Joseph Banks wrote “A small spirt of fair wind before day break made us heave up the anchor in a great hurry, but before we were well underway it was as foul as ever so we were obligd to atempt turning out. Many canoes came from all parts of the bay which is by far the most populous place we have been in. In the middle of the day we were becalmd and caught many fish with hooks. About 10 at night as we were going through the outer heads on a sudden we wer[e] becalmd so that the ship would neither wear nor stay: in a moment an eddy tide took hold of us and hustled us so fast towards the land that before the Officers resolvd what was best to be done the ship was within a Cables lengh of the breakers, we had 13 fathom water but the ground so foul that they dar’d not drop an anchor.

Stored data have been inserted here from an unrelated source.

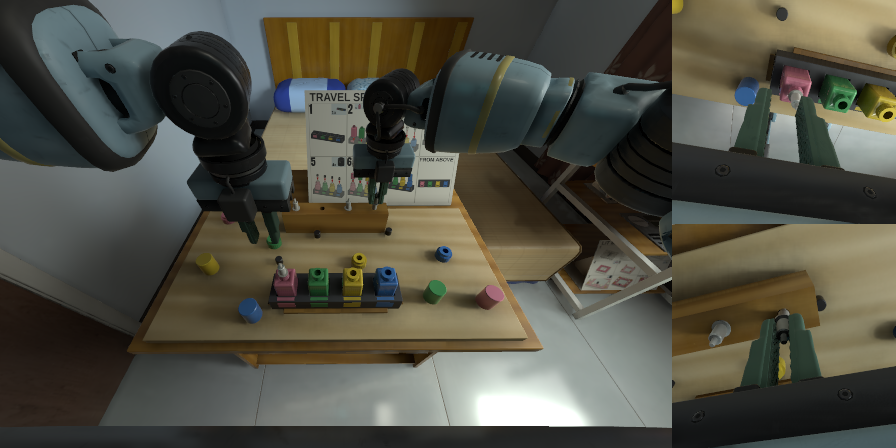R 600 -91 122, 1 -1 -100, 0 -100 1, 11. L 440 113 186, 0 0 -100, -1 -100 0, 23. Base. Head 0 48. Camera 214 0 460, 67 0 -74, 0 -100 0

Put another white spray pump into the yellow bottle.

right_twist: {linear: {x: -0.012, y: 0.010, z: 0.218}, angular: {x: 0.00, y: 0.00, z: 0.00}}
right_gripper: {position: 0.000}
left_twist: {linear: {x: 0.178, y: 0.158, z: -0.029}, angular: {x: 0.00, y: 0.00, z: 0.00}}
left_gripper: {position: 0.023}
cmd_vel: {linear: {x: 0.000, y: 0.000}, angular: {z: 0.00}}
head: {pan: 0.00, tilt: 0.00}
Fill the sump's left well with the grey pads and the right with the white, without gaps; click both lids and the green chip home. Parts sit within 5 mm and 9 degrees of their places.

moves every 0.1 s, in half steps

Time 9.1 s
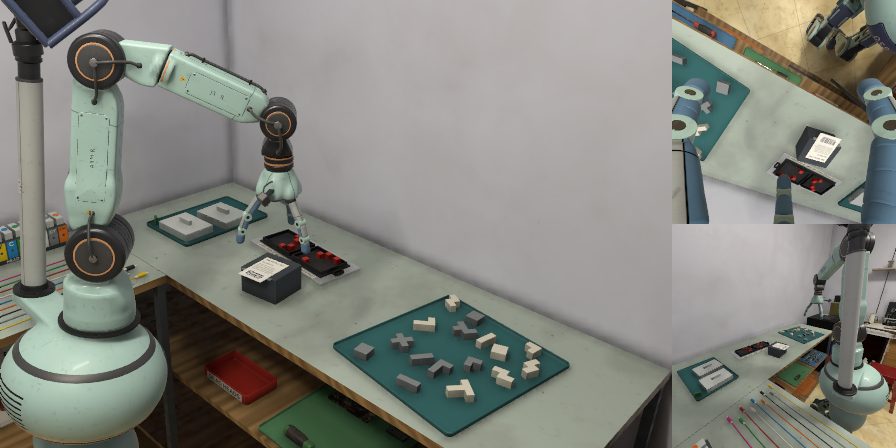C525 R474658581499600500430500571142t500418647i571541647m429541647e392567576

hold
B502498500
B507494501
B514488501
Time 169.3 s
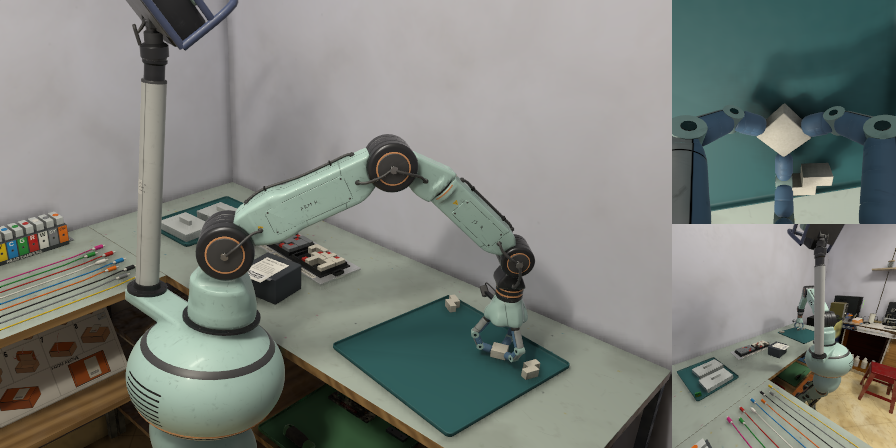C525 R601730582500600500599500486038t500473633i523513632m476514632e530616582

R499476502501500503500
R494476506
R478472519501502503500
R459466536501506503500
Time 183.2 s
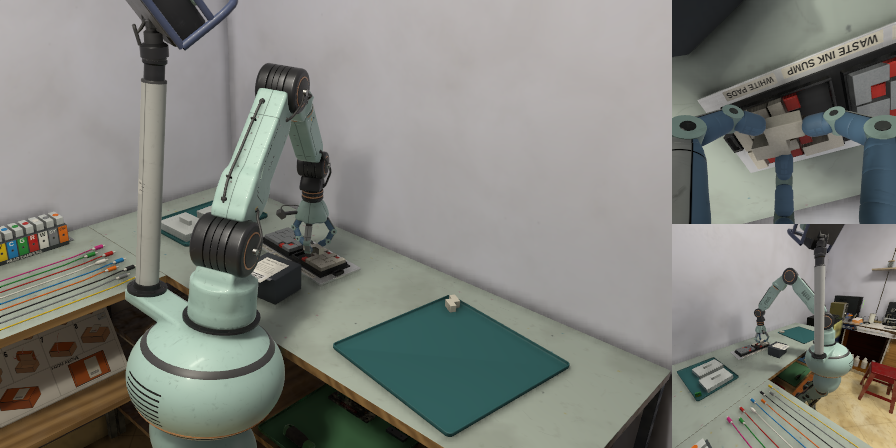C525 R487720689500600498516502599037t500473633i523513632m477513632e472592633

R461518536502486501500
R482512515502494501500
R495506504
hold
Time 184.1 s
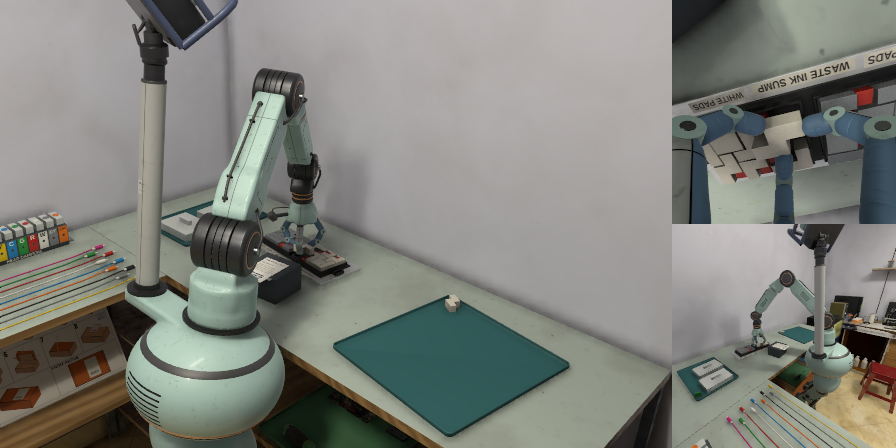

The eddy now took another turn and set her along shore opening another bay but we were too near the rocks to trust to that: the pinnace was orderd to be hoisted out in an instant to take the ship in tow, Every man in her was I beleive sensible of the Danger we were in so no one spard to do his best to get her out fast. The event however shewd how liable such situations must be to Confusion: they lowerd down too soon and she stuck upon a gun: from this she must be thrust by main force, in doing which they had almost ove[r]set her which would have tumbled out her oars: no man thought of running in the gun: at last that was done and she was afloat, her crew was soon in her and she went to her duty. A faint breeze of wind now sprung up off the land and with that and towing she to our great Joy got head way again... myself went down to bed and sat upon my cott undressing myself when I felt the ship strike upon a rock [Whale Rock], before I could get upon my leggs she struck again. I ran upon deck but before I could get there the danger was over; fortunately the rock was to wind ward of us so she went off without the least damage and we got into the proper channel, where the officers who had examind the bay declard there to be no hidden dangers—much to our satisfaction as the almost certainty of being eat as soon as you come ashore adds not a little to the terrors of shipwreck”.